Forecasting gas prices demo

Author
Published

October 3, 2022

This notebook implements a forecast for US gas prices for the next 13 weeks (roughly one quarter), broken down by region. I am taking this as an opportunity to kick the tires on three new packages I’ve been excited to try out:

I hope it also just demonstrates what I believe to be an effective way to wrangle data in Python, using Pandas method-chaining, Altair plots, black to automatically cleanup after myself

I want to be upfront and state that I am an advisor for both Linea and Nixtla. I think both companies are building cool technology for data science and data engineering, and using their packages is a good way for me to contribute as an advisor. If you have feedback about either package, please pass it along to me and I’ll make sure they get it!

%load_ext lineapy
%load_ext nb_black
from statsforecast.models import AutoARIMA

1. Download and clean up data

We are going to get data from the EIA’s website, which has weekly gas prices by region since 1993. They (sadly) make the data available in an XLS file, but fortunately Pandas can read this natively, and we can do almost all the needed cleanup in a few lines.

response = requests.get("https://www.eia.gov/petroleum/gasdiesel/xls/pswrgvwall.xls")
df = pd.read_excel(
    response.content,
    sheet_name="Data 12",
    index_col=0,
    skiprows=2,
    parse_dates=["Date"],
).rename(
    columns=lambda c: re.sub(
        "\(PADD 1[A-C]\)",
        "",
        c.replace("Weekly ", "").replace(
            " All Grades All Formulations Retail Gasoline Prices  (Dollars per Gallon)",
            "",
        ),
    ).strip()
)

Saving this dataframe in LineaPy makes it available as an artifact I can schedule to be re-created regularly.

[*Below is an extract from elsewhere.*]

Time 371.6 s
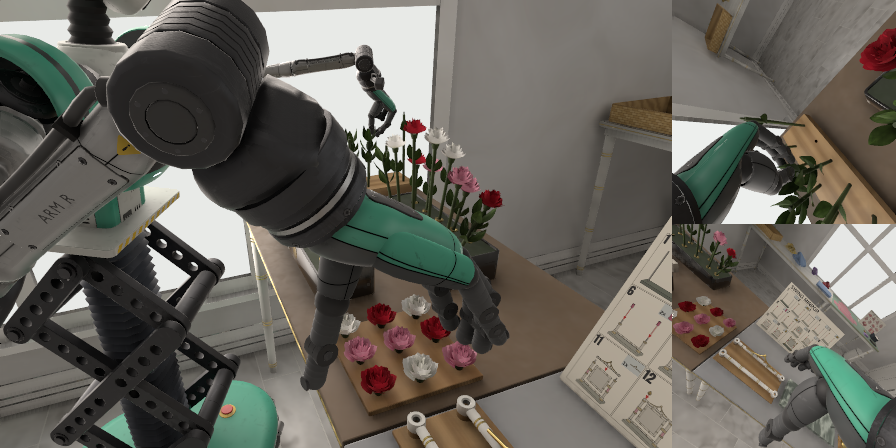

lineapy.save(df, "weekly_gas_price_data")
LineaArtifact(name='weekly_gas_price_data', _version=0)

2. Tidy and explore the data

Our first step here is to tidy the data.

  • convert from wide to long format
  • rename columns
  • clean up missing values

After that we’ll do some basic EDA.

df_long = (
    df.reset_index()
    .melt(id_vars=["Date"], var_name="region", value_name="price")
    .rename(columns={"Date": "week"})
    .sort_values(["region", "week"])
    .assign(
        # if we're missing one value, just use the last value
        # (happens twice)
        price=lambda x: x["price"].combine_first(x.groupby("region")["price"].shift(1)),
        # we'll forecast log(price) and then transform
        log_price=lambda x: np.log(x["price"]),
        # percentage price changes are approximately the difference in log(price)
        price_change=lambda x: (
            x["log_price"] - x.groupby("region")["log_price"].shift(1)
        ),
    )
    .query("price == price")  # filter out NAs
)

lineapy.save(df_long, "weekly_gas_price_data_long")
df_long.head()
week region price log_price price_change
28231 2003-05-26 Boston, MA 1.555 0.441476 NaN
28232 2003-06-02 Boston, MA 1.547 0.436318 -0.005158
28233 2003-06-09 Boston, MA 1.534 0.427879 -0.008439
28234 2003-06-16 Boston, MA 1.549 0.437610 0.009731
28235 2003-06-23 Boston, MA 1.544 0.434376 -0.003233

Count how many non-missing values we have so we can get a sense of how long the time series are.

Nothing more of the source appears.